Na plus zaliczam osadzenie historii wśród japońskich wierzeń i skonstruowanie ciekawej i zaskakującej fabuły. Bardzo podobał mi się wątek Mei, która co rusz natykała się na nowe magiczne istoty. Kappy czy nekomata dotąd były dla mnie bardziej suchymi pojęciami, a dzięki powieści nabrały życia, stały się w mojej wyobraźni czymś nowym pomiędzy zwierzęciem a człowiekiem. Dobrym rozwiązaniem również było ukazanie wydarzeń z dwóch perspektyw.

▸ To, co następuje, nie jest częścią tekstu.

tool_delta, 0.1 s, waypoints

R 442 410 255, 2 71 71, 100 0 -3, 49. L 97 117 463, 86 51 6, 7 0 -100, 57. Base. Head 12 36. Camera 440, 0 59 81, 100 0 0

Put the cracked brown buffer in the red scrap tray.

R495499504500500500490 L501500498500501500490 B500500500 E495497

Co do mnie w ogóle nie trafiło? Relacje pomiędzy bohaterami jakoś mi się nie kleiły, a rozmowy wydawały się trochę sztuczne. Wielu decyzji nie rozumiałam, o uczuciach postacie więcej mówiły, niż je faktycznie okazywały. Według mnie lepiej, kiedy czytelnik sam wpadnie na to, co się między bohaterami rozgrywa w sferze emocjonalnej, wywnioskuje to z kontekstu. Podejrzewam, że młodszy czytelnik, który jest właściwym odbiorcom powieści, odbierze to inaczej niż ja i być może wcale nie będzie mu takie rozwiązanie przeszkadzać.
W czasie lektury przypomniał mi się inny tytuł wydawnictwa Papierowy Księżyc, gdzie również bohaterowie wędrują i odkrywają po drodze otaczający ich magiczny świat. "Drogę do Wyraju" i "Kitsune" można spokojnie sprezentować w duecie komuś, kogo pasjonuje fantastyka i kto chciałby spędzić czas w towarzystwie mitologicznych stworzeń. Pierwsza pozycja zabierze nas na spotkanie z wierzeniami słowiańskimi, a druga wrzuci czytelnika prosto w japoński orient.

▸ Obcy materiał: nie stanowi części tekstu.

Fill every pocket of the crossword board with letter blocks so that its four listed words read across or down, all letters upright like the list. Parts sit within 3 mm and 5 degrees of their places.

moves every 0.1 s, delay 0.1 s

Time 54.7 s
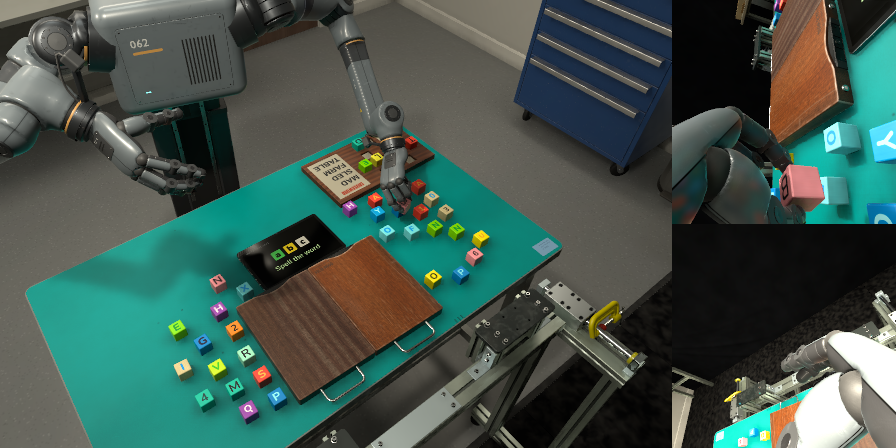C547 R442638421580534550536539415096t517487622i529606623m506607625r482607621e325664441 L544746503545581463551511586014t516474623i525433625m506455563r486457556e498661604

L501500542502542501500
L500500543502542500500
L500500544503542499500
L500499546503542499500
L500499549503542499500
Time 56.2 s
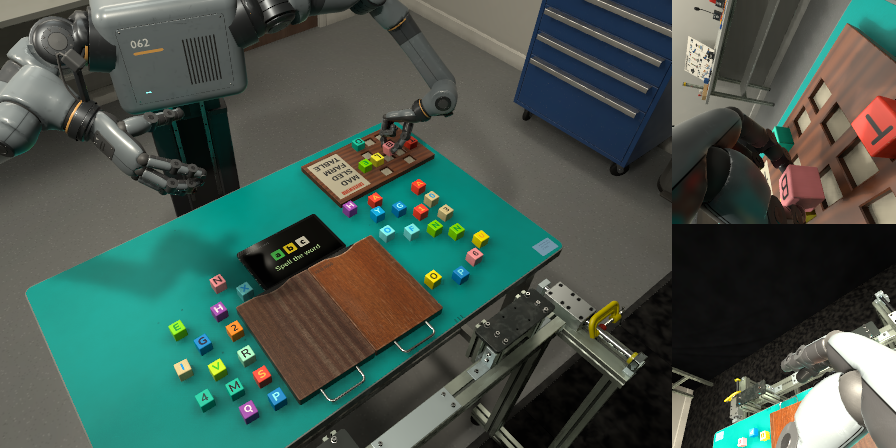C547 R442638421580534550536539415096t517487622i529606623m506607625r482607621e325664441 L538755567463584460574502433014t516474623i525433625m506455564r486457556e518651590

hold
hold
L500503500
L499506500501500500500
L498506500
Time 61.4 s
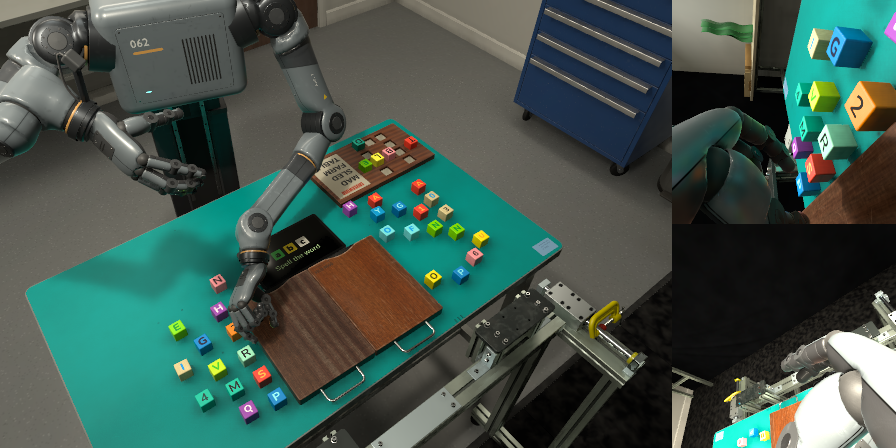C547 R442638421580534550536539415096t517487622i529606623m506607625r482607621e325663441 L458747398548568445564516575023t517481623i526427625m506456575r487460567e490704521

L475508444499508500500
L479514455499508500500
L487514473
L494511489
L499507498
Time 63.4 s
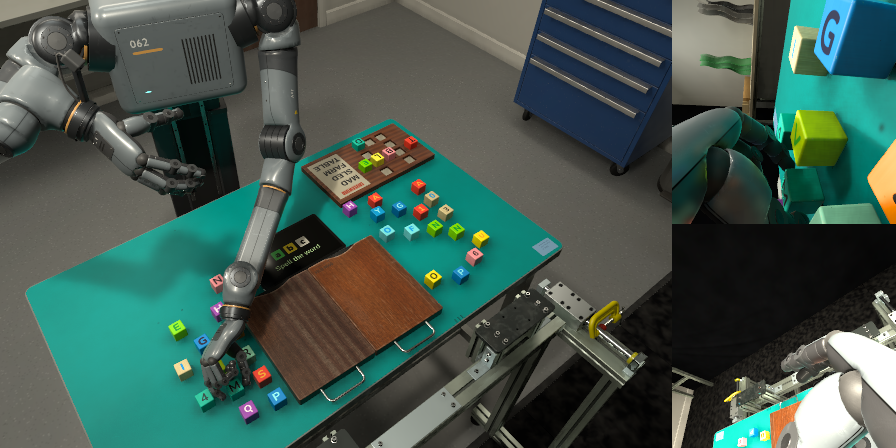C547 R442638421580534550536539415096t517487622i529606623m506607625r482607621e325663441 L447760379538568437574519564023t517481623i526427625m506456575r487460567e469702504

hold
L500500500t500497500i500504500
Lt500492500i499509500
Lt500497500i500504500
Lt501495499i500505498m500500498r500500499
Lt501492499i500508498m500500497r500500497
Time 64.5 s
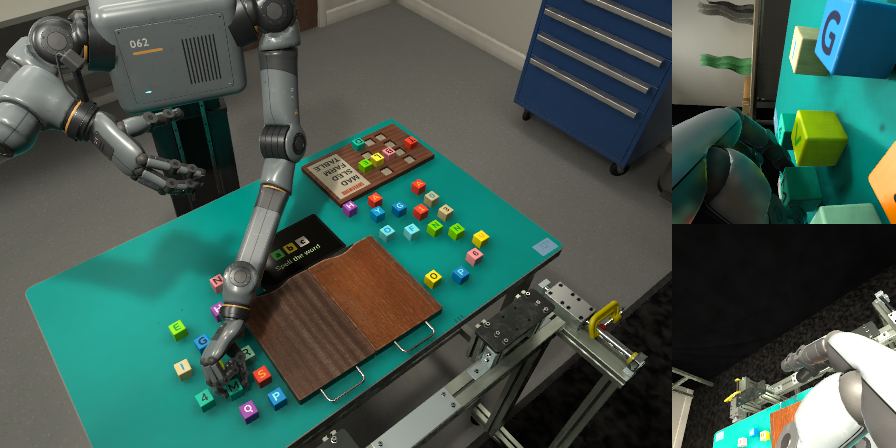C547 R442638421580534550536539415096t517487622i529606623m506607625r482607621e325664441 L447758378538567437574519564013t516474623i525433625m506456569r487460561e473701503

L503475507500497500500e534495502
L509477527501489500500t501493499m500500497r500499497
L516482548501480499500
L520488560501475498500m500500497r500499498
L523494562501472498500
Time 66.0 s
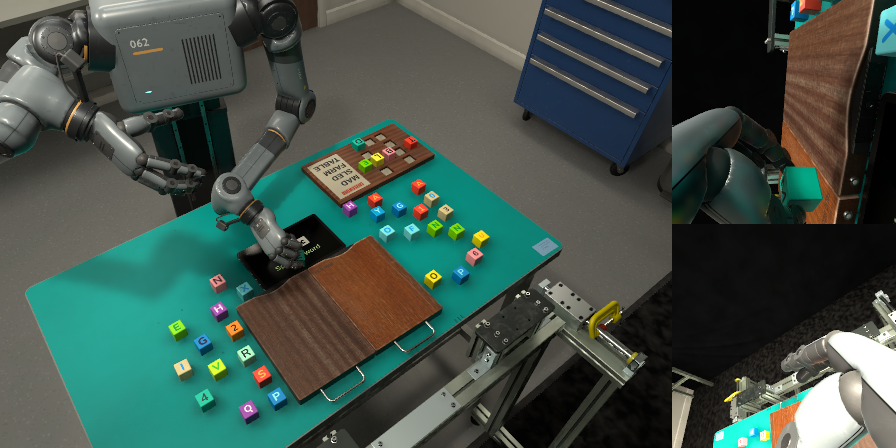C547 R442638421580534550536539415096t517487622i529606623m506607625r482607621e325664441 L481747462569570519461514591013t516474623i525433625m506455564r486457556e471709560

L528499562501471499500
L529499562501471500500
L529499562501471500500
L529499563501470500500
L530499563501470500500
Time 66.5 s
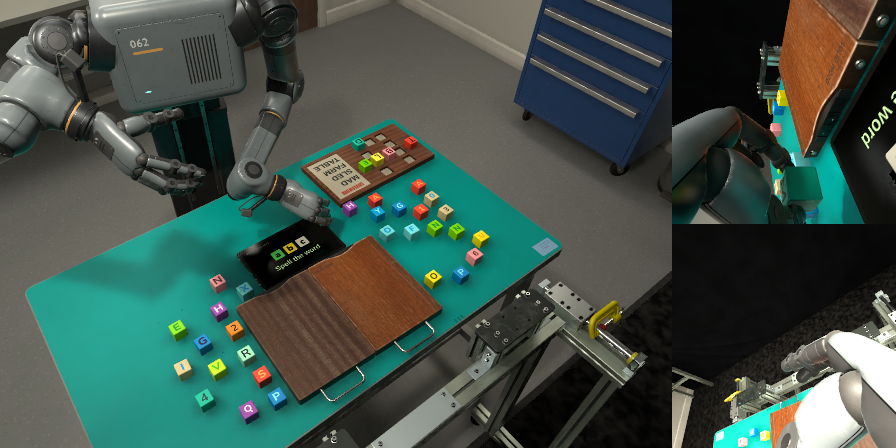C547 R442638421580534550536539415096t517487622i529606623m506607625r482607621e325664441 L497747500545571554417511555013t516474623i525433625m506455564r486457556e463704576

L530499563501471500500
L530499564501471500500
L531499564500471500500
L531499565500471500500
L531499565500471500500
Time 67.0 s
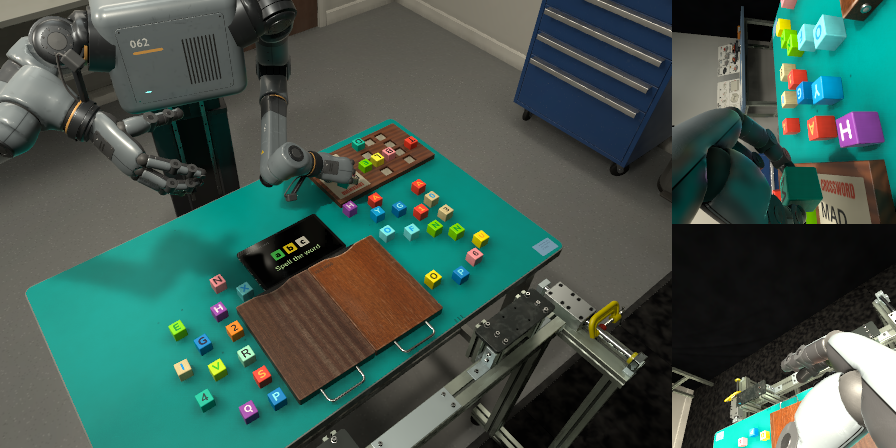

Dwie dziewczyny pozornie dzieli niemal wszystko.
Przyszła uzdrowicielka. Kapłanka z lisicą w duszy.
Zakazy, czas, odległość... czy przyjaźń będzie ponad tym?
Lata harmonii między magicznymi istotami oraz ludźmi przepadły. Subtelność magii ukazała swoją brutalną stronę, przez co światu grozi utrata równowagi między życiem śmiertelnych a pradawną magią.
Wychowana pośród legend Hana pielęgnowała...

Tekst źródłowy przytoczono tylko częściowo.